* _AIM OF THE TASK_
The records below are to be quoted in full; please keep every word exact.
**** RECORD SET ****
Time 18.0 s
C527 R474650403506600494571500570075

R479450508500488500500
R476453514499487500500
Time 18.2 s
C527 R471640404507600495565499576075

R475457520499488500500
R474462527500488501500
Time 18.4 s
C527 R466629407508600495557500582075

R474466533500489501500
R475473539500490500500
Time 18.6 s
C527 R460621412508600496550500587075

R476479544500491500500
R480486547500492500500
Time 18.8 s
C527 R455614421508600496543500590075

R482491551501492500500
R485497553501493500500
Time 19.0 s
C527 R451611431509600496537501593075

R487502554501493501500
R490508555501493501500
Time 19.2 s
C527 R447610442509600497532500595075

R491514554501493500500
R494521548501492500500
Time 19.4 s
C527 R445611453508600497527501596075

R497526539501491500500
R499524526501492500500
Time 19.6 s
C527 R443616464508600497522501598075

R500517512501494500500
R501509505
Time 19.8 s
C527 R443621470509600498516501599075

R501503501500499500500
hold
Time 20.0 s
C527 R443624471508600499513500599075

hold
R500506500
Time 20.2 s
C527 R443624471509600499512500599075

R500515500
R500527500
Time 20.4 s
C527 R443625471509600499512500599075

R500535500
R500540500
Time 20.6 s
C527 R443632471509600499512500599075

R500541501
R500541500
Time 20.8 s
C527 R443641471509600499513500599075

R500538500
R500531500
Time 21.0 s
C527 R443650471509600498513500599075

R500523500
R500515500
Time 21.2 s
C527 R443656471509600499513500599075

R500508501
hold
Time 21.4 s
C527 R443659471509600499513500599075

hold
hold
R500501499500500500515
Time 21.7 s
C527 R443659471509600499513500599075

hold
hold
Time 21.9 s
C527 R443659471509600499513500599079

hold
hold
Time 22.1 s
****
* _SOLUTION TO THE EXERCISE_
Time 18.0 s
C527 R474650403506600494571500570075

R479450508500488500500
R476453514499487500500
Time 18.2 s
C527 R471640404507600495565499576075

R475457520499488500500
R474462527500488501500
Time 18.4 s
C527 R466629407508600495557500582075

R474466533500489501500
R475473539500490500500
Time 18.6 s
C527 R460621412508600496550500587075

R476479544500491500500
R480486547500492500500
Time 18.8 s
C527 R455614421508600496543500590075

R482491551501492500500
R485497553501493500500
Time 19.0 s
C527 R451611431509600496537501593075

R487502554501493501500
R490508555501493501500
Time 19.2 s
C527 R447610442509600497532500595075

R491514554501493500500
R494521548501492500500
Time 19.4 s
C527 R445611453508600497527501596075

R497526539501491500500
R499524526501492500500
Time 19.6 s
C527 R443616464508600497522501598075

R500517512501494500500
R501509505
Time 19.8 s
C527 R443621470509600498516501599075

R501503501500499500500
hold
Time 20.0 s
C527 R443624471508600499513500599075

hold
R500506500
Time 20.2 s
C527 R443624471509600499512500599075

R500515500
R500527500
Time 20.4 s
C527 R443625471509600499512500599075

R500535500
R500540500
Time 20.6 s
C527 R443632471509600499512500599075

R500541501
R500541500
Time 20.8 s
C527 R443641471509600499513500599075

R500538500
R500531500
Time 21.0 s
C527 R443650471509600498513500599075

R500523500
R500515500
Time 21.2 s
C527 R443656471509600499513500599075

R500508501
hold
Time 21.4 s
C527 R443659471509600499513500599075

hold
hold
R500501499500500500515
Time 21.7 s
C527 R443659471509600499513500599075

hold
hold
Time 21.9 s
C527 R443659471509600499513500599079

hold
hold
Time 22.1 s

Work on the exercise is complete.